Chad President Idriss Déby — who ruled the central African country for over 30 years — died Tuesday of wounds suffered on the battlefield during a fight against rebels, the military announced.

The stunning announcement on national media came just hours after officials had declared the 68-year-old the winner of the April 11 election, paving the way for him to stay in power for six more years.

The military said Déby had taken “the heroic lead in combat operations against terrorists who had come from Libya.”

After being wounded in battle, he then was taken to the capital, Gen. Azem Bermandoa Agouma said.

“In the face of this worrying situation, the people of Chad must show their attachment to peace, to stability and to national cohesion,” Agouma said.

Chad President Idriss Deby
A supporter carries a picture of Chad President Idriss Deby during a Peace Process rally in Darfur.
REUTERS

An 18-month transitional council will be led by the late president’s 37-year-old son, Mahamat Idriss Déby Itno, the military said, as it imposed a nightly 6 p.m. curfew.

Déby, a former army commander-in-chief, first came to power in 1990 when his rebel forces overthrew then-President Hissene Habre, who was later convicted of human rights abuses.

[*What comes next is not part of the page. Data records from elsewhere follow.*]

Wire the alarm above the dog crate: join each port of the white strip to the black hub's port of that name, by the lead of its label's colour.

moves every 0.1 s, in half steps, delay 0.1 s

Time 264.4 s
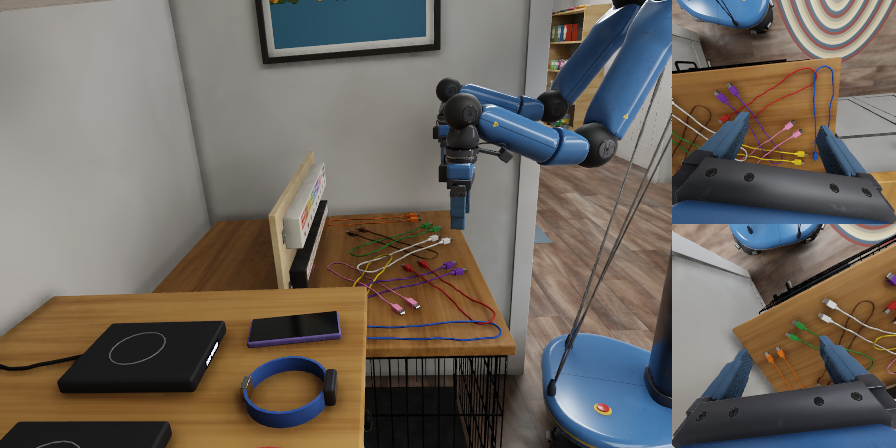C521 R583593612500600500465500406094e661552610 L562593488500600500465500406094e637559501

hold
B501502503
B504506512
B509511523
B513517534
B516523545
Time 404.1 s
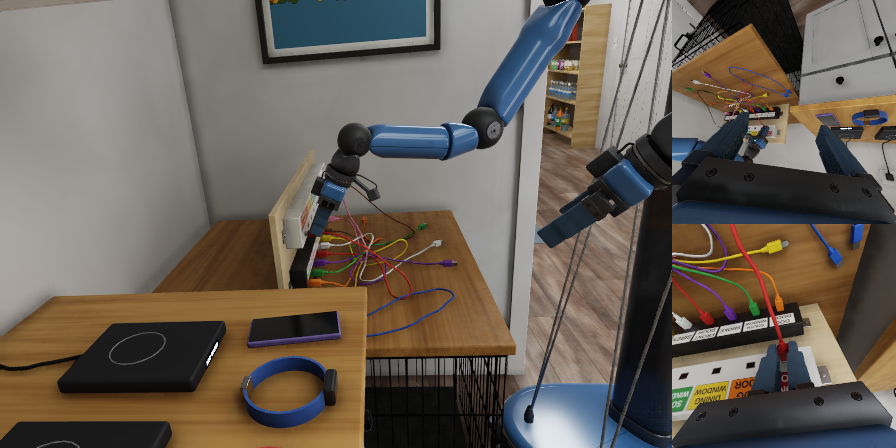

Chadian President Idriss Deby inspects a seized rebel technical in Adre, Chad.
Chadian President Idriss Deby inspects a seized rebel technical in Adre, Chad.
AFP via Getty Images

He had survived several armed rebellions over the years and managed to stay in power until this latest insurgency led by a group calling itself the Front for Change and Concord in Chad.

The rebels are believed to have armed and trained in Libya before crossing into Chad on April 11.

President of Chad Idriss Deby
Deby first came to power in 1990 when his rebel forces overthrew then-President Hissene Habre.
EPA

Déby was a major French ally in the fight against Islamic extremism in Africa, hosting the base for the French military Operation Barkhane and providing forces to the peacekeeping effort in Mali.